In his final analysis, Boaz said the biggest safety factor was the wholesale evacuation of Healdsburg and the surrounding communities. 

“There is no question in my mind that had we not evacuated the city of Healdsburg and the town of Windsor that the outcome would have been a lot different,” he said.

Municipal movements

Following almost a decade of urban planning and citizen input, the 208-unit Mill District mixed use project was approved on the former NuForest Lumber Mill site at the southern entrance to the city. With most demolition now completed, work will begin later in 2020. The 9.5 acre site will include a 53-room luxury hotel, new retail affordable and mixed-price housing geared for local workers and families and generous open and green spaces fronting the nearby rail line and river front. The project is being led by Replay Destinations with offices in Vancouver, British Columbia, Scottsdale Arizona and Hawaii. Full build-out of the Mill District is not expected until 2031.
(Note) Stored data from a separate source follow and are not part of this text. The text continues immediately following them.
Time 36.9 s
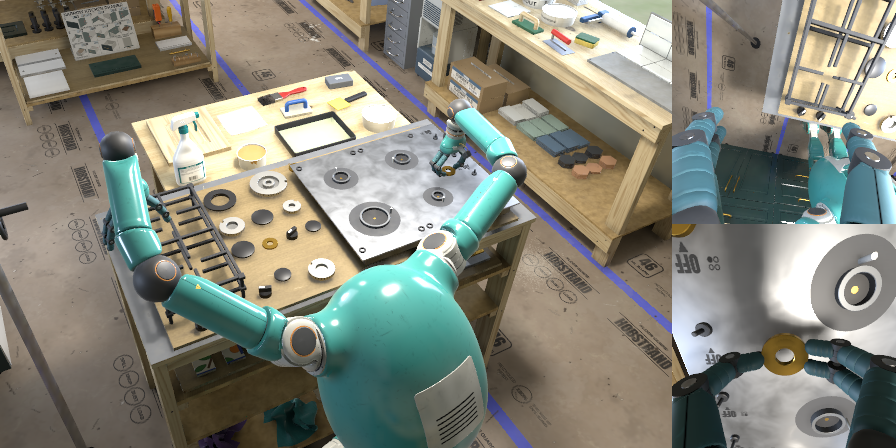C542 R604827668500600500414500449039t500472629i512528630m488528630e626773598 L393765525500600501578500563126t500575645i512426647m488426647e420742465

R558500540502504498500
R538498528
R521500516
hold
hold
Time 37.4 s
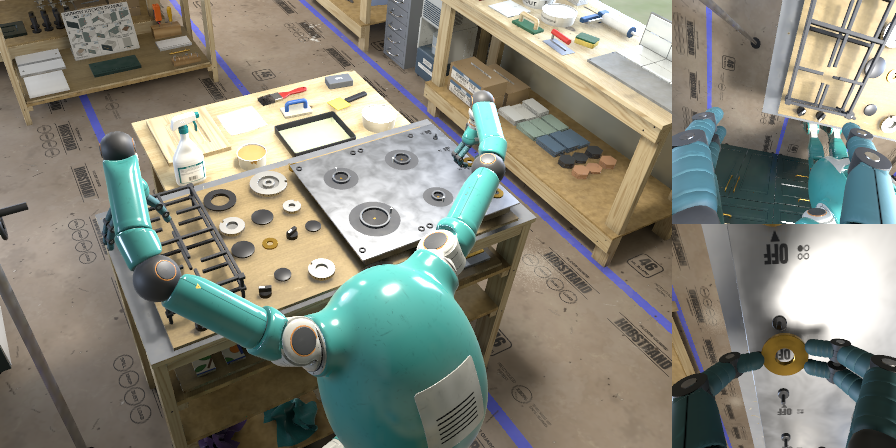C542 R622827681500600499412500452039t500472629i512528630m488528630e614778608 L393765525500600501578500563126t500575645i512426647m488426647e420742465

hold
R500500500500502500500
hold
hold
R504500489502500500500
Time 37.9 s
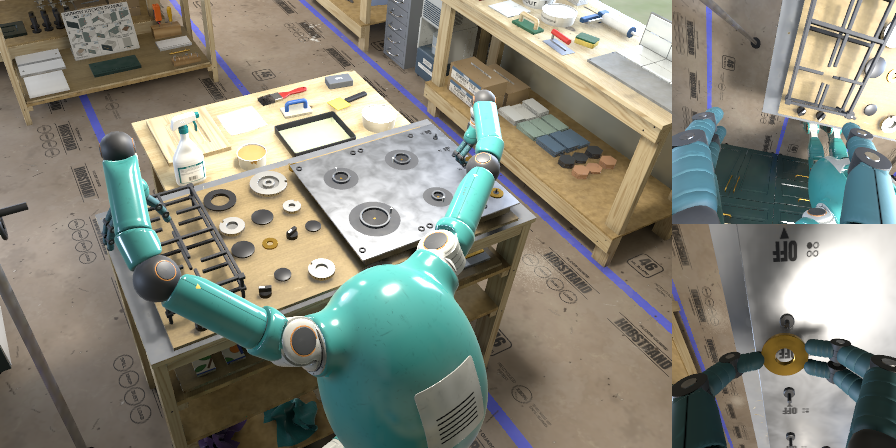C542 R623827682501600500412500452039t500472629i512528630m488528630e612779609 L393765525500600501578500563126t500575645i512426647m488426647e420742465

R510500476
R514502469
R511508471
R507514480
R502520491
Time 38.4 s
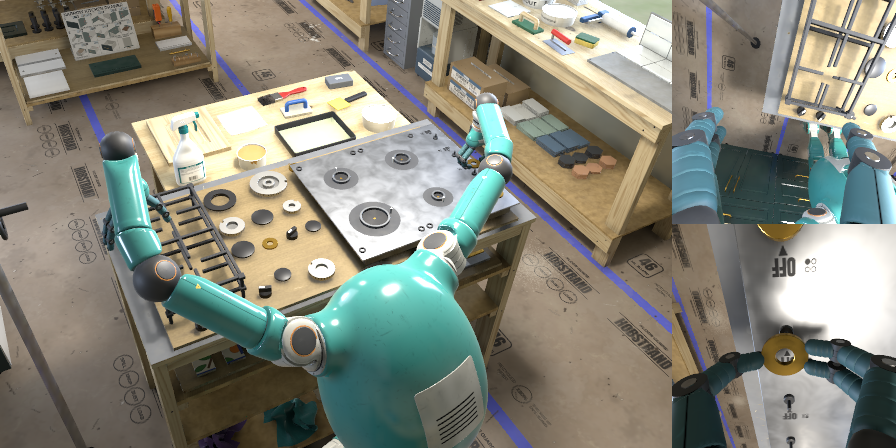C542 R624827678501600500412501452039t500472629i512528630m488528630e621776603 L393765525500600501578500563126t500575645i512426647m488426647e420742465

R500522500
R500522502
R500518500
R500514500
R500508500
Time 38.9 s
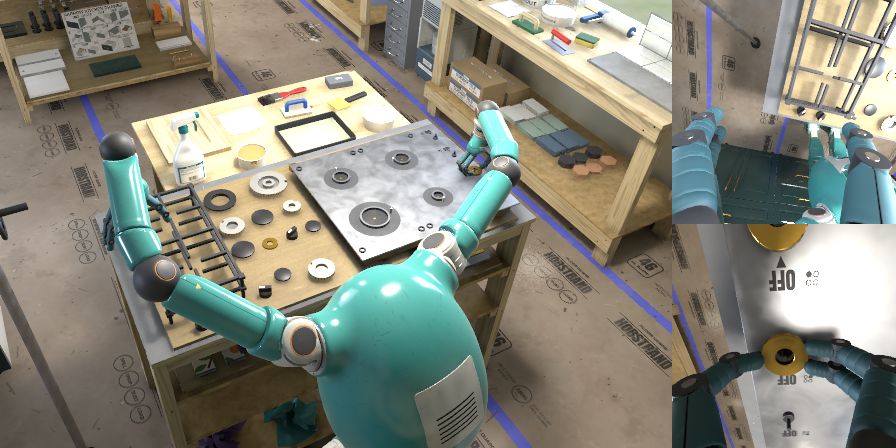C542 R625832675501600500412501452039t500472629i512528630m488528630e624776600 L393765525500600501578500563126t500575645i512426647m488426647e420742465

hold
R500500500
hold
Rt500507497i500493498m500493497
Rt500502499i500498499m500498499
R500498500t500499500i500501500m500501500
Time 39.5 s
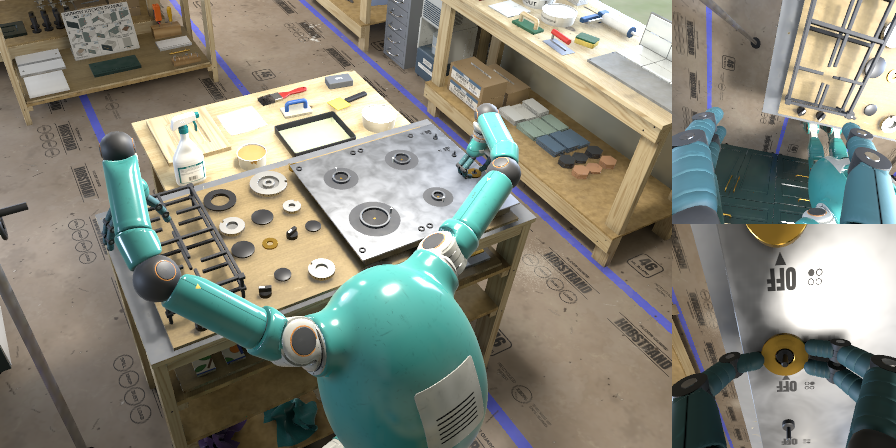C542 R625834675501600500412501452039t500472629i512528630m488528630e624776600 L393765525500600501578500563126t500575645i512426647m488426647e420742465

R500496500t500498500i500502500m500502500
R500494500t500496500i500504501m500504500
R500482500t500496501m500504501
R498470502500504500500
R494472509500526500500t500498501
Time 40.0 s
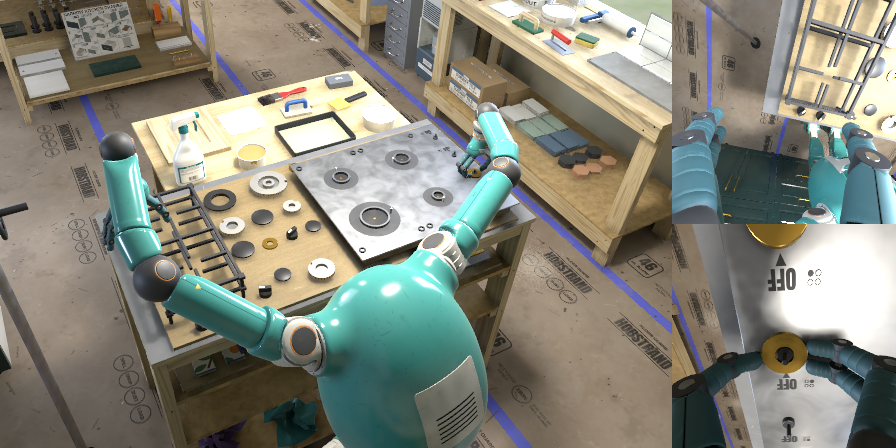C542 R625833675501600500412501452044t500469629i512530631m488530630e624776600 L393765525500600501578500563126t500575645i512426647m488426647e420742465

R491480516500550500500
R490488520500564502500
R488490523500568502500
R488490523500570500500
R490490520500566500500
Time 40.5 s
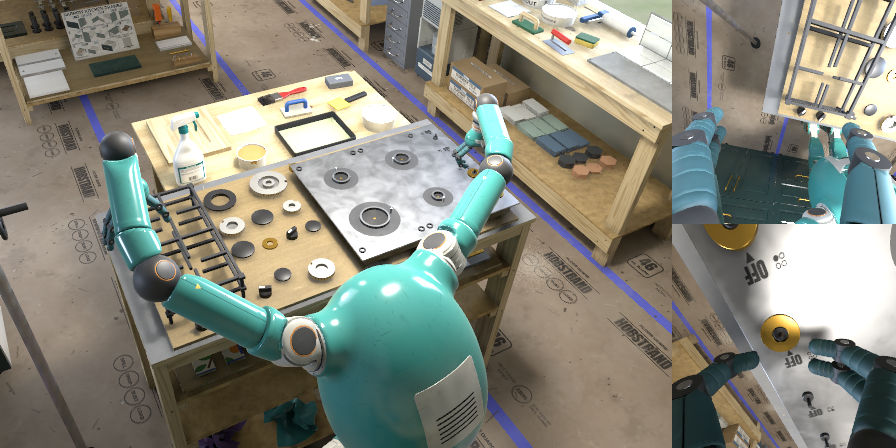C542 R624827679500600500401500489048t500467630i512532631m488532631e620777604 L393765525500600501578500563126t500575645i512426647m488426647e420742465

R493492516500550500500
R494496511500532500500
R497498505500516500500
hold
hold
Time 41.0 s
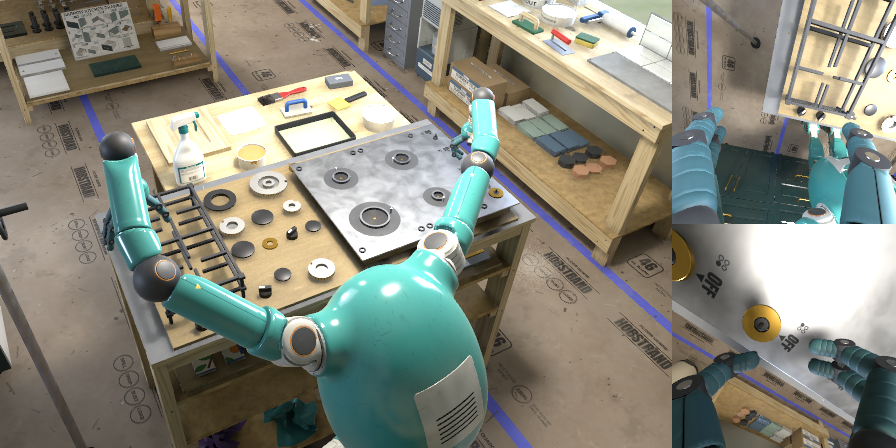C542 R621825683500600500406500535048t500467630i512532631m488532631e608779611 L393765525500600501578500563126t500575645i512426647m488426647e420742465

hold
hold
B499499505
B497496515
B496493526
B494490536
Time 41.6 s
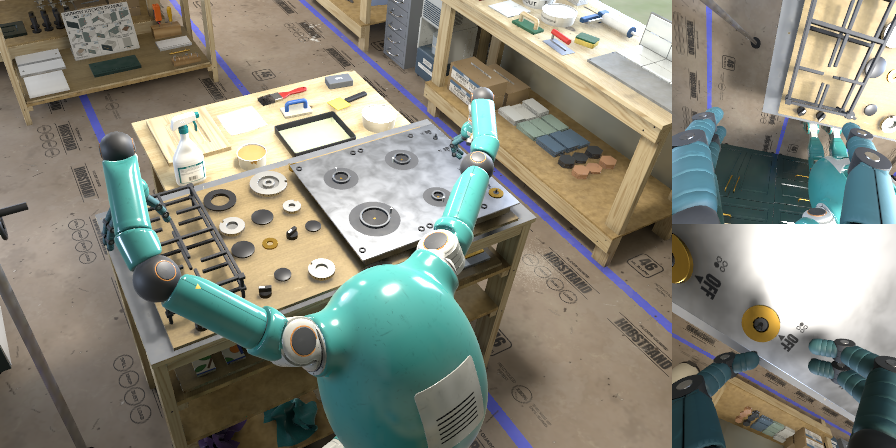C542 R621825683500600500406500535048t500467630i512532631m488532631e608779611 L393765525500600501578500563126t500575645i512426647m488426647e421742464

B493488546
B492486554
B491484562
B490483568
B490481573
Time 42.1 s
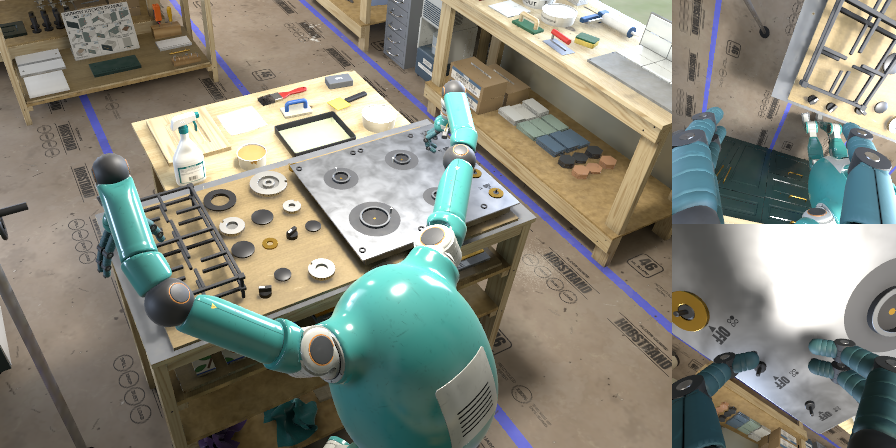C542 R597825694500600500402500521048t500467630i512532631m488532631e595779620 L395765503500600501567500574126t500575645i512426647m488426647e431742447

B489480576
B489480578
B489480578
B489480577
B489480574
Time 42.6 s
During the many years of planning hearings and city council sessions, there was much “pushing and pulling” on eventual unit totals, designs, street frontage elements and the project’s potential economic benefits and impacts to the community. At one point, Vice Mayor Leah Gold (now mayor), said the site was a missed opportunity in several ways. She said she hoped the city “will do better” on future projects. She said final points in the development agreement did not include several of the collected public’s suggestions and opinions.

Up north

The North Entry Area Plan (NEAP) was approved by the city council in May. It includes a 130 unit hotel and 200 residential units of mixed costs on 18 acres owned by Southern California-based Comstock Healdsburg LLC. (The site is the former Boise Cascade lumber facility.)

The project concept was approved by the city council on May 20. In August, California River Watch filed a lawsuit claiming the project’s Environmental Impact Report was insufficient. A final court ruling is pending.

Meanwhile, directly adjacent to the North Healdsburg Avenue location, site work continues on the Montage (Saggio Hills) companion project. The two major urban additions to Healdsburg’s environs were closely aligned by city planning to form a new northern entrance to the city.

The Montage project is much larger, including 258 acres, just north of the Parkland Farms residential community. It provides for a development of a 130-unit resort hotel, 70 resort residences, a community park, public and private open space and trails, a pump station and a city fire substation.

Healdsburg 2040

The Mill District, Montage and NEAP expansions to Healdsburg’s development footprint will continue to be watched and commented on by community members of the Healdsburg 2040 citizens organization. Born from the 2018 Sustainable Design Assessment Team visit of American Institute of Architects (AIA), the Healdsburg 2040 teams have been attempting to coordinate their long-term community visions with official city government policies and strategies.

 During 2020, some of these focuses will continue to be about worker housing, arts and culture opportunities, parks and pedestrian and neighborhood “connectivity” opportunities. The Healdsburg 2040 Stratgetic Initiatives and Goals for 

2020-25 are viewable at

GMO Vote in March

One topic of interest to Healdsburg 2040 members and others will be the March vote on affirmation or possible changes to the city’s Growth Management Ordinance (GMO). In October, Housing Administrator Stephen Sotomayor presented a variety of options to change the GMO. They included making for sale units subject to the GMO, using a percentage to split for sale and for rent units, eliminating the GMO or keeping as is. These could possibly increase the amount of income-restricted units, Sotomayor said.

The draft ballot language currently reads: “Shall the city of Healdsburg Growth Management Ordinance be amended to permit the currently allowed average of 50 units per year of multifamily, income-restricted rental housing as authorized by the voters in 2018 also be offered for sale?”

Final certification by the Registrar of Voters has not been forwarded to the city at this time, but is viewed as not likely to change.